Хуже стало в Крыму у Врангеля. Здесь корнет угодил к генералу Борбовичу, лихому коннику, который ловчилам спуску не давал. Пришлось Оленьке Лукоморову сесть в седло, делать броски по пятьдесят верст в день, ходить в сабельные атаки на красную пехоту и даже участвовать однажды в рубке в конном строю, когда на их эскадрон неожиданно налетели буденновцы. На корнета наскочил здоровенный мужик в белом полушубке, в черной мерлушковой папахе. Под ним плясал, скаля зубы, вороной огромный жеребец. Буденновец занес шашку, и корнет, забыв сразу все приемы отражения удара, закричал тонко и жалобно, по-заячьи. Спасибо ротмистру Демьянову, старому армейскому драгуну, оказавшемуся поблизости на своей рыжей Динке, — он ловко срезал страшного мужика из нагана, бросив Оленьке на скаку:
— Неприлично ведете себя в бою, корнет!
Не бывать бы счастью, да несчастье помогло! Перед решающими боями в Северной Таврии Оленька Лукоморов схватил жестокую гонорею, болезнь осложнилась, сидеть в седле он не мог — его отправили в Севастополь, в тыл. А там подоспела эвакуация, и корнет оказался в Галлиполи.
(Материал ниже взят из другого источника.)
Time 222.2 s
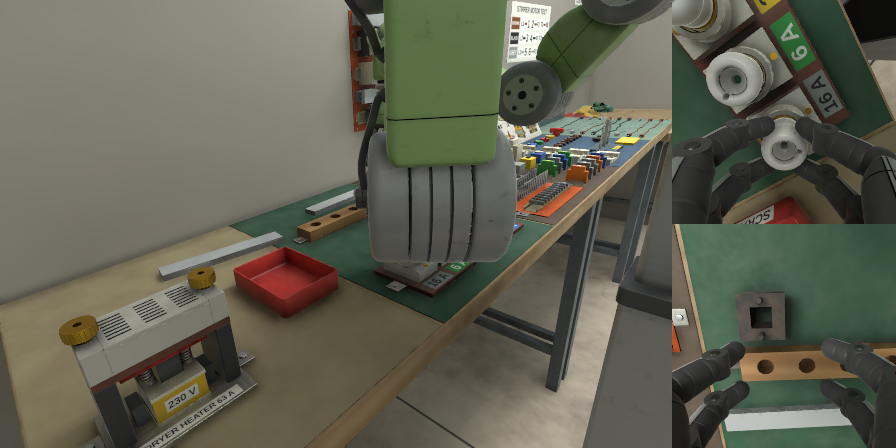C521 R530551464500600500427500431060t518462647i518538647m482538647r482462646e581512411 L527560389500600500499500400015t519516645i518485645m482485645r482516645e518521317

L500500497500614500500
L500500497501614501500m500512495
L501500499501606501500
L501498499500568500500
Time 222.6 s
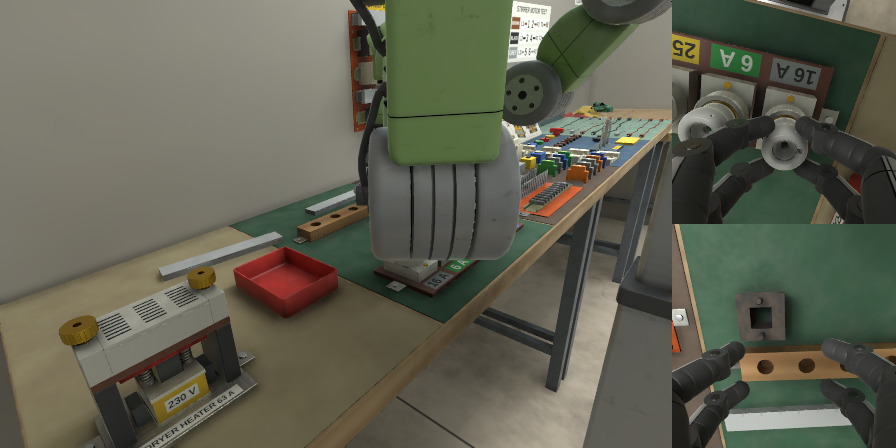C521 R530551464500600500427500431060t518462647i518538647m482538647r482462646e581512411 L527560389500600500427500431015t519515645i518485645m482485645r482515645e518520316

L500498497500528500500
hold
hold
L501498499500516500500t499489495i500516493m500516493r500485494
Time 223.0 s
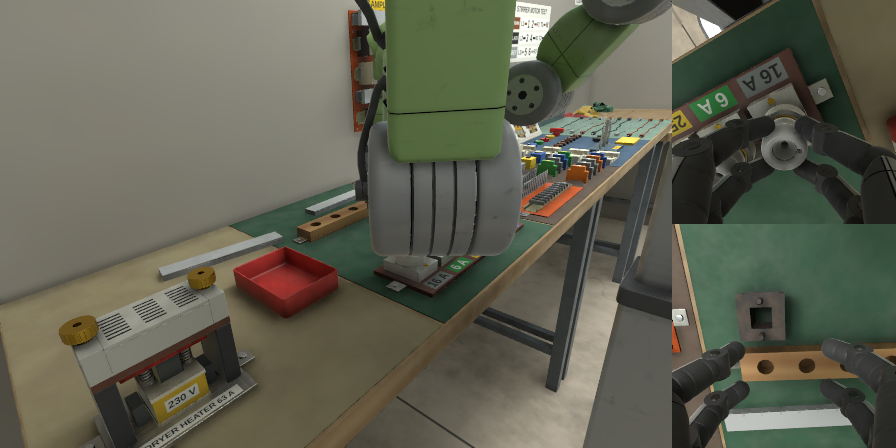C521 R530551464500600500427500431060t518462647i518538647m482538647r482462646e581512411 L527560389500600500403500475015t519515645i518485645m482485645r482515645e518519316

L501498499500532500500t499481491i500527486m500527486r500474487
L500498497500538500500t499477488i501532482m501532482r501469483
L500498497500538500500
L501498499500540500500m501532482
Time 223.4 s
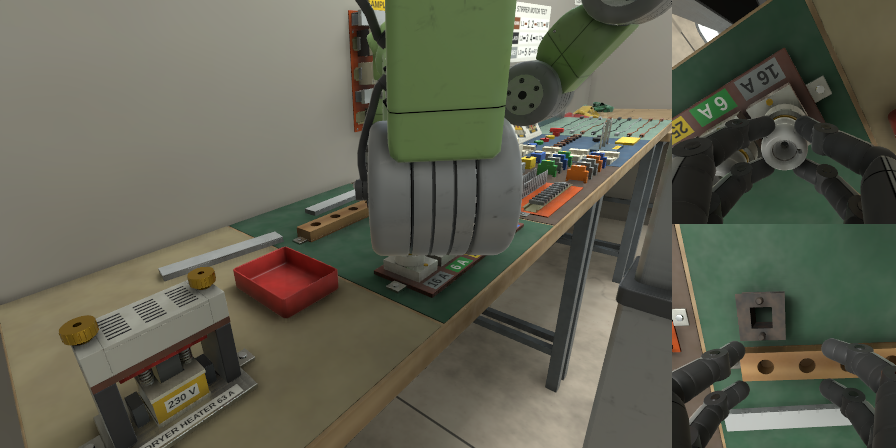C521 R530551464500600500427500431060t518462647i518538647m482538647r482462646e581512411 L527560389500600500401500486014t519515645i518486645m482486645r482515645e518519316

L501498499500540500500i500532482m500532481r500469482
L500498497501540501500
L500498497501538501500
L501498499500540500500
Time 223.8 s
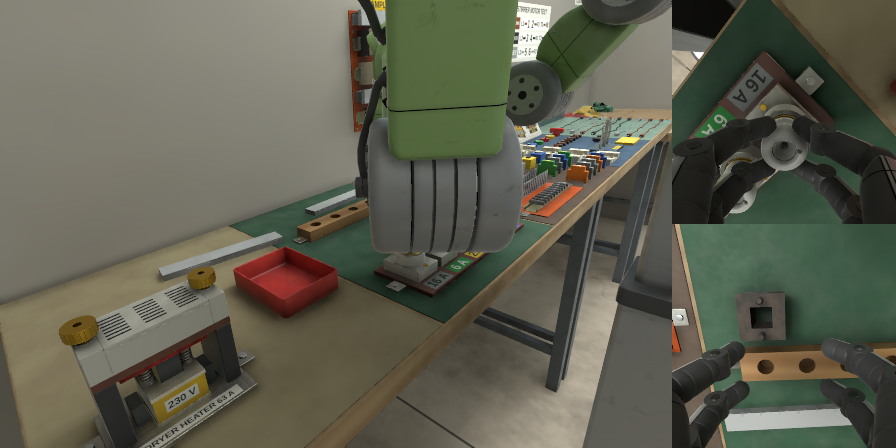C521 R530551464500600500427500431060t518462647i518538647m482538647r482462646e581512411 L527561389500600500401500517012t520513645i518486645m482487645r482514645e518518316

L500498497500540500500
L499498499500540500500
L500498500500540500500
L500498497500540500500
Здесь он отлежался в корпусном госпитале, вылечился — его выписали в полк. И зажил корнет Лукоморов монотонной и трудной лагерной жизнью. Поселили его в развалинах турецкого дома, всю переднюю стену которого разнесла в пыль английская артиллерия еще во времена галлиполийской осады. Грязь, холодище. Лежали на самодельных койках впритык друг к другу. После подъема и обязательной гимнастики — осточертевшие строевые занятия: конный по-пешему. Французы кормили скудно: обрыдлые бульонные кубики potage sal'e да горох с чечевицей. Выйдешь в город погулять — обязательно наткнешься на рослых сенегальских стрелков в красных фесках. Офицеры звали их «андрюшами» и «сережами». Прут навстречу этакие черные «андрюши», чести не отдают, лопочут что-то, показывают пальцами, скалят белые нелюдские зубы, вращают белками величиной с блюдце. Мерзость!
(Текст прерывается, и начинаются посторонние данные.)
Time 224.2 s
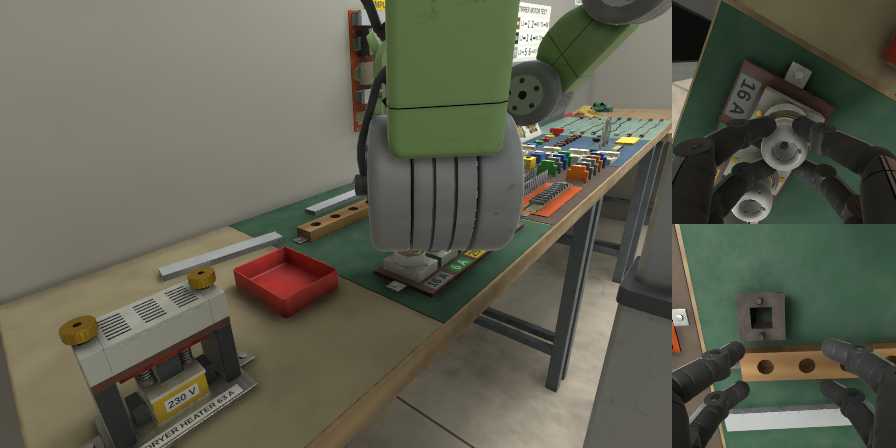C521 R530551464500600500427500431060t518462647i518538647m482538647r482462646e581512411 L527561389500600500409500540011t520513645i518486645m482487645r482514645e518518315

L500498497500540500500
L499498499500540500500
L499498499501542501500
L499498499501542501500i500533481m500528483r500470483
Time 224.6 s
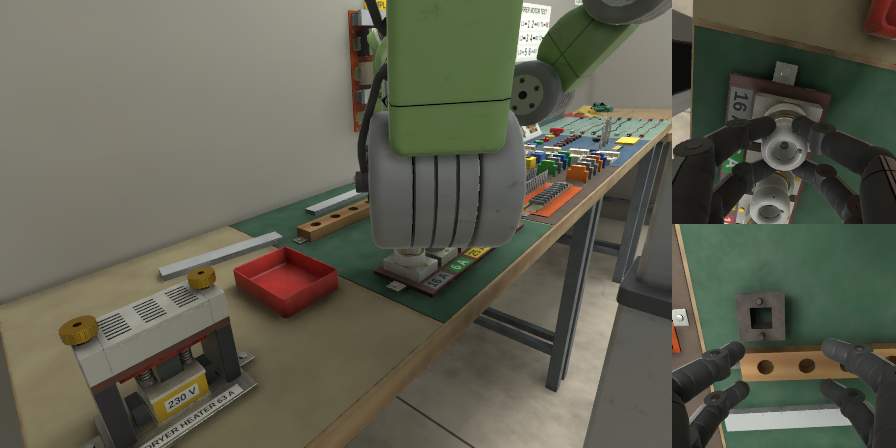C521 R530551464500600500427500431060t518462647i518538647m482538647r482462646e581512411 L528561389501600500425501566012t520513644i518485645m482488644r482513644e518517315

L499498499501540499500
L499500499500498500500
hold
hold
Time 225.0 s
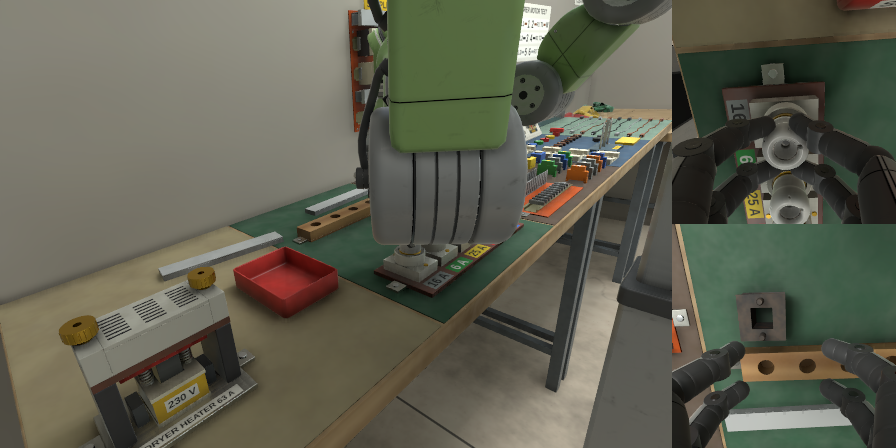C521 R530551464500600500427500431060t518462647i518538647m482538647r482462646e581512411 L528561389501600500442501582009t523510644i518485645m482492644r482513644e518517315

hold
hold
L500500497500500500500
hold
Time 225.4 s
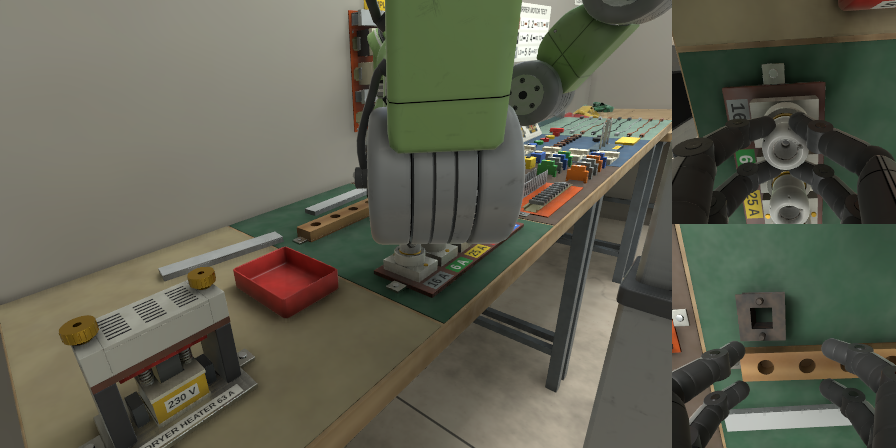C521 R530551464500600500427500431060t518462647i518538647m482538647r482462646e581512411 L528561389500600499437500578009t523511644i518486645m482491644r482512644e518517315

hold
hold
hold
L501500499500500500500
В Галлиполи каждый страдал и мучился по-своему. Одни — от давящего мозг сознания того, что борьба, которая велась не на живот, а на смерть, окончилась решительным поражением, другие — от тоски по оставленному родному дому, близким людям, третьи — от беспросветности будущего.
Оленька Лукоморов тоже, конечно, тосковал по оставленным в Киеве матушке и Эмме Богдановне, но больше всего его угнетало отсутствие сладкого. Такой уж у него был организм.
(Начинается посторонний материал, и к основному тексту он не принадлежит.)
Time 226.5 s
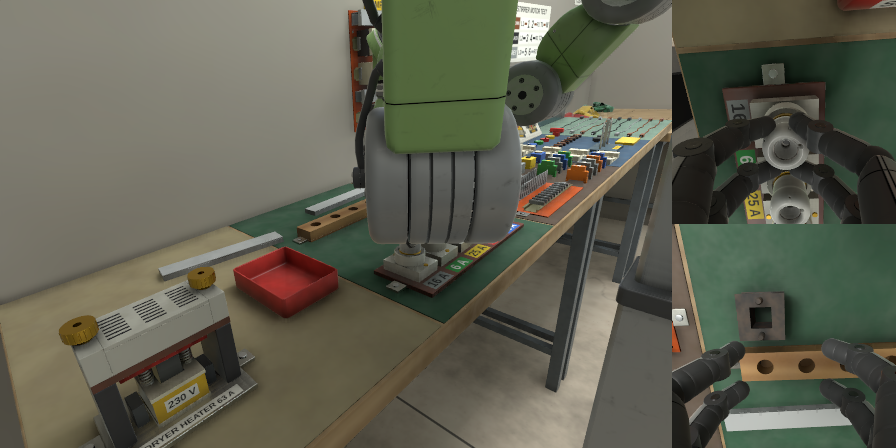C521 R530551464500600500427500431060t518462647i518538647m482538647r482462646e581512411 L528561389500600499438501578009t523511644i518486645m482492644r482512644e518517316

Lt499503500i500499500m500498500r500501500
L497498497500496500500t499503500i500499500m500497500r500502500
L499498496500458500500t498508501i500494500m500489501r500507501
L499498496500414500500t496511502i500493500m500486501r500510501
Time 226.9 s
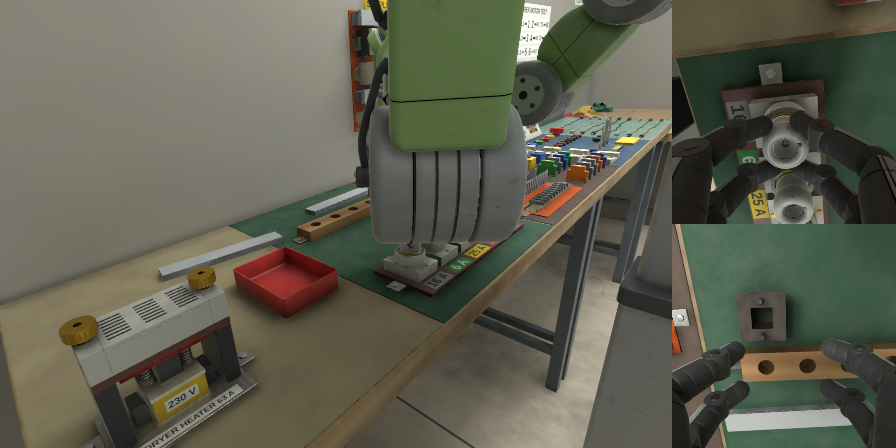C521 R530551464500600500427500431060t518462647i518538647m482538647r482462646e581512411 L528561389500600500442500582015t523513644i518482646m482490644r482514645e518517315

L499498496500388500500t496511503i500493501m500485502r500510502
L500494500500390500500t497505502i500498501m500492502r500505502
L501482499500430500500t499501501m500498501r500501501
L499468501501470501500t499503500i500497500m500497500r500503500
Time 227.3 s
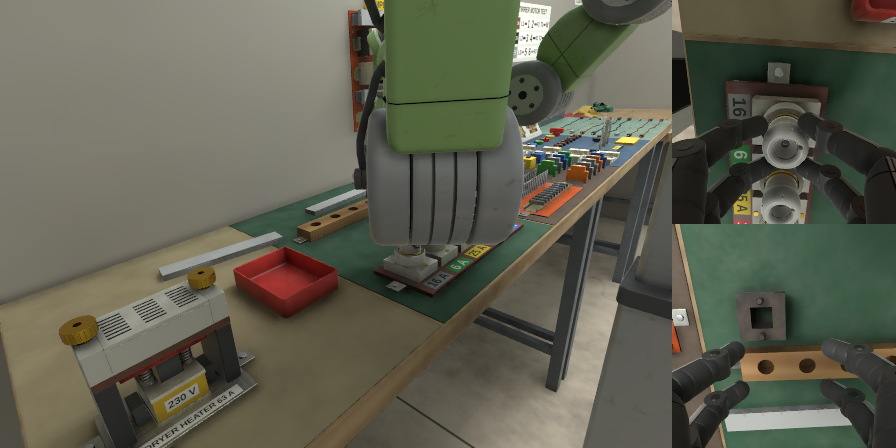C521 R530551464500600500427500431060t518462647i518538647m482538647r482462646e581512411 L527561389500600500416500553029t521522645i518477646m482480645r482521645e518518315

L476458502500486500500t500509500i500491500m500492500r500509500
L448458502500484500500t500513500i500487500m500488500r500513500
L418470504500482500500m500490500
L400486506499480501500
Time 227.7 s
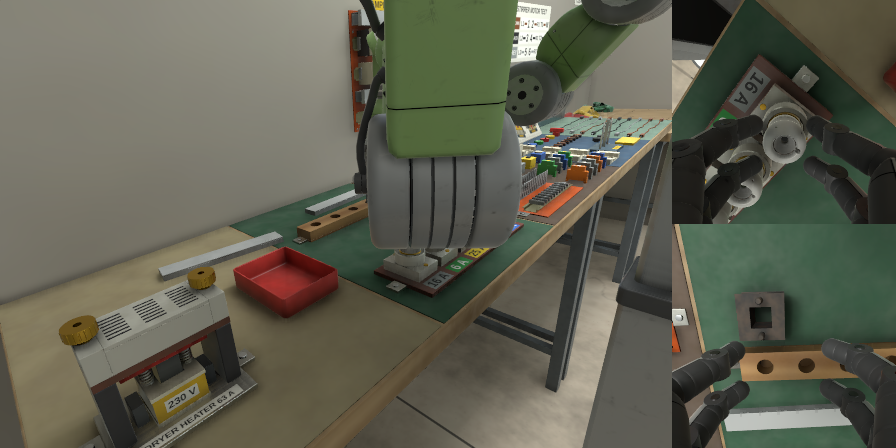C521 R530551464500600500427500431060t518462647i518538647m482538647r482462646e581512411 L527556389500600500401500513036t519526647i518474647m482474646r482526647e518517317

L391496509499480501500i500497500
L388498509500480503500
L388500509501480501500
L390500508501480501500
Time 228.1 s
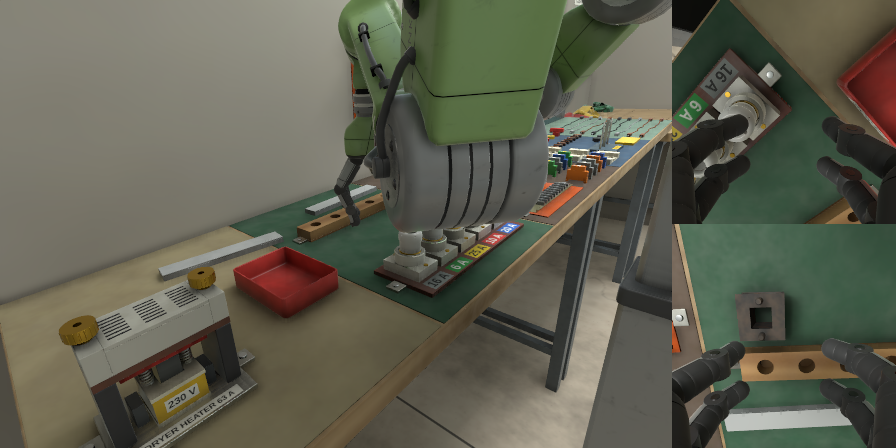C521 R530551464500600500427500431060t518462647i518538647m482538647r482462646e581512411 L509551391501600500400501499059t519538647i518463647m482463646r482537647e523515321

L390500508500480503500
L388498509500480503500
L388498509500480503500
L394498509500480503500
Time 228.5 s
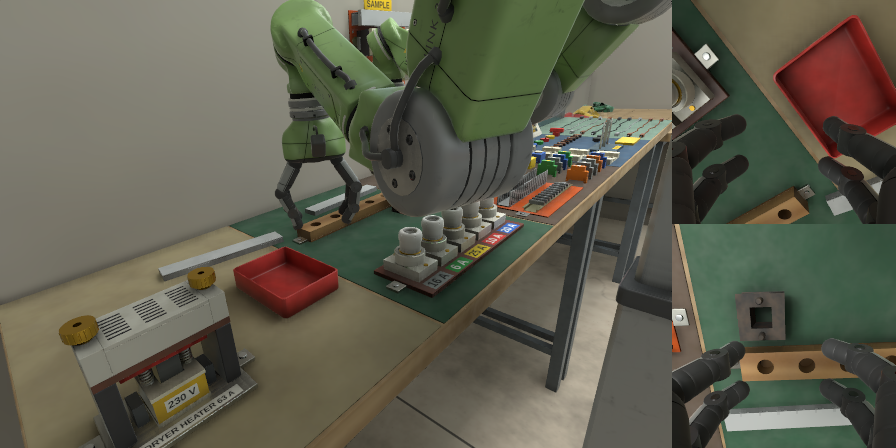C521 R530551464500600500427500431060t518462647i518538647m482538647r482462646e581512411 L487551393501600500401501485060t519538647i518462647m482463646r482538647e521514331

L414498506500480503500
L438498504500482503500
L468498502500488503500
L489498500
Корнет дошел в своей сладкой тоске до голодных сновидений, почти до галлюцинаций. Ему снились пирожные величиной с полено и шоколадные конфеты, прыгающие, как лягушки: только протянешь за ними руку, они прыг-скок в сторону. Однажды приснилось, будто он сидит в ванной, наполненной теплым сладким какао, а Эмма Богдановна в распахнутом халатике на голом теле трет ему зудящую спину мочалкой из халвы.